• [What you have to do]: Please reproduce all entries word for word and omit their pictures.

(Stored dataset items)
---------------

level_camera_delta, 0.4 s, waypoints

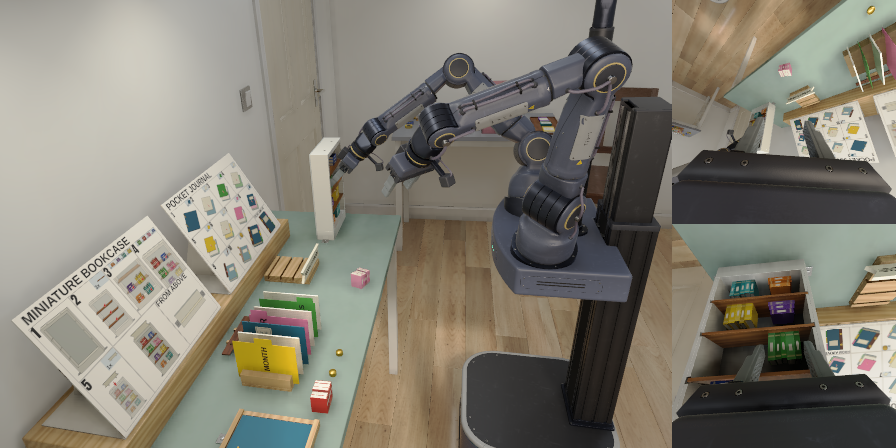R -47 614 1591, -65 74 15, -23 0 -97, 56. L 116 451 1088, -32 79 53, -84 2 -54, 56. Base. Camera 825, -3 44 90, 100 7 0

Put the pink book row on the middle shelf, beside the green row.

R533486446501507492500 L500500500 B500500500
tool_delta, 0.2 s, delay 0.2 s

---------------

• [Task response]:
level_camera_delta, 0.4 s, waypoints

R -47 614 1591, -65 74 15, -23 0 -97, 56. L 116 451 1088, -32 79 53, -84 2 -54, 56. Base. Camera 825, -3 44 90, 100 7 0

Put the pink book row on the middle shelf, beside the green row.

R533486446501507492500 L500500500 B500500500
tool_delta, 0.2 s, delay 0.2 s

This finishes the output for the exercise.